According to Morrell, et al., (2009), despite the focus on girls, there has not been a crisis of masculinity and we cannot talk of a boy turn within the African context. Boys are still treated well and doing well in school. In terms of resources and facilities boys still get preference. On the other hand girls battle to convert improved academic performance into labor market benefits, where women continue to earn less than men in comparative situations. However Morrell, et al., (2009) argue that despite the apparent favorable position of boys there, is a serious need to attend to the issue of boys in developing contexts because of the following reasons:

• High levels of unemployment and crime levels

• Number of boys also dropping out of the school system is high • Violence, vandalism and gangsterism.

• Drug addiction.

I would also add that there should be a focus on gender rather than boys because this would permit us to simultaneously examine boys and girls in relational terms. The problems that affect boys also impact on the girls and more so in negative ways. A methodological concern that Hightower (2003) pointed out is ….how might we research

and write about boys and girls within the same article or book? (p. 490). A solution

resides in adopting a relational approach to the study of gender, an approach which has been absent in much gender and education work in Africa, particularly in rural Zimbabwe.

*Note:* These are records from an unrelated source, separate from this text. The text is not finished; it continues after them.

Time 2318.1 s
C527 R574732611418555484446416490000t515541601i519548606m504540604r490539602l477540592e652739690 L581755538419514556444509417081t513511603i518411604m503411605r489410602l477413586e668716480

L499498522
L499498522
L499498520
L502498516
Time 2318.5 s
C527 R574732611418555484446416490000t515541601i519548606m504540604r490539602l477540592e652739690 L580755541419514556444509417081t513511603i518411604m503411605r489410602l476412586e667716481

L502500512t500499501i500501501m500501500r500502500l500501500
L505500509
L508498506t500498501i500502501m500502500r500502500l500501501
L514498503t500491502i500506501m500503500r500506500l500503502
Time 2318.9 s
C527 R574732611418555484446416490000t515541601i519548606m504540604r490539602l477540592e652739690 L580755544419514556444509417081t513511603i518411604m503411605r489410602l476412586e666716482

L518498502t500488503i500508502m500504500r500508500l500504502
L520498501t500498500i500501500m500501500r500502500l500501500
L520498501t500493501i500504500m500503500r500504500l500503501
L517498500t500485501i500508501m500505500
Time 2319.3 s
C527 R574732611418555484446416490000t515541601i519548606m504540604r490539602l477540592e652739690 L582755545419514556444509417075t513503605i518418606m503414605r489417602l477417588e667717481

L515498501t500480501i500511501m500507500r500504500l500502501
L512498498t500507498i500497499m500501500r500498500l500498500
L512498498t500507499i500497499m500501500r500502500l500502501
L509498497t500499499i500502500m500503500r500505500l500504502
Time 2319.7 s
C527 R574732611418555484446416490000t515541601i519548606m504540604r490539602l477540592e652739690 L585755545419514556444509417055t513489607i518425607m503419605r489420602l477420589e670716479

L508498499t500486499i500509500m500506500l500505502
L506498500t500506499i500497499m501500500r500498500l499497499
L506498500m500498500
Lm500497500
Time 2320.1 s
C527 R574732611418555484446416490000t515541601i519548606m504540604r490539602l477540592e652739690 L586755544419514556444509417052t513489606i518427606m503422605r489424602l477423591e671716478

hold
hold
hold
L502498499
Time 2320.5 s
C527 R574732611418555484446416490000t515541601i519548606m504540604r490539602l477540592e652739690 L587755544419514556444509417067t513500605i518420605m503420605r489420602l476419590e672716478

As an ongoing issue with the above concerns, Morrell, et al (2009, p. 705), also reports that,

….there has not been a clear understanding of the connection between schooling and the world of work…the consequent poor prospect of employment juxtaposed with the enduring expectations that men should be

providers.

Morrell’s assertion points to the need for research on gender and schooling to expand beyond school measures of students test scores, drops out due to pregnancy and disciplinary problems, but to examine the way these micro-level-events are connected with other social and structural dynamics outside the school.